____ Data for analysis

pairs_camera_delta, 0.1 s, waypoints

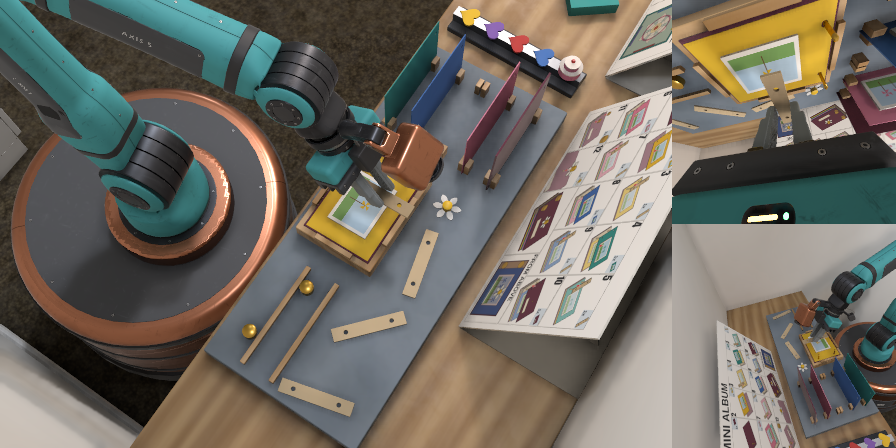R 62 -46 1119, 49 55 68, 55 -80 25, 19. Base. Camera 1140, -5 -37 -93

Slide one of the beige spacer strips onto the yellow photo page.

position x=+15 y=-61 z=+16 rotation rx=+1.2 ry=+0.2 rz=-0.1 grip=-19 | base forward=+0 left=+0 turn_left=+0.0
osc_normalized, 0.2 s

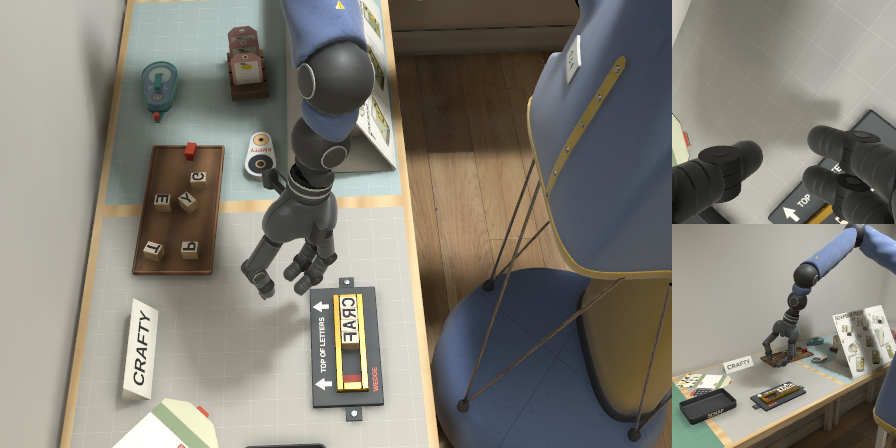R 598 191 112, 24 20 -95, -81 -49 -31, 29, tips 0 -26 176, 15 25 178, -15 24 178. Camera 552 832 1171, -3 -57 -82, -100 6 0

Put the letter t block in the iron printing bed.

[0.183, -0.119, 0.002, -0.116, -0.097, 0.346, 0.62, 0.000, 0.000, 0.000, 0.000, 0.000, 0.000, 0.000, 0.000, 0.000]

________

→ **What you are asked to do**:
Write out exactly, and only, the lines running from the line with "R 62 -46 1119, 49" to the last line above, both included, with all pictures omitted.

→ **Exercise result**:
R 62 -46 1119, 49 55 68, 55 -80 25, 19. Base. Camera 1140, -5 -37 -93

Slide one of the beige spacer strips onto the yellow photo page.

position x=+15 y=-61 z=+16 rotation rx=+1.2 ry=+0.2 rz=-0.1 grip=-19 | base forward=+0 left=+0 turn_left=+0.0
osc_normalized, 0.2 s

R 598 191 112, 24 20 -95, -81 -49 -31, 29, tips 0 -26 176, 15 25 178, -15 24 178. Camera 552 832 1171, -3 -57 -82, -100 6 0

Put the letter t block in the iron printing bed.

[0.183, -0.119, 0.002, -0.116, -0.097, 0.346, 0.62, 0.000, 0.000, 0.000, 0.000, 0.000, 0.000, 0.000, 0.000, 0.000]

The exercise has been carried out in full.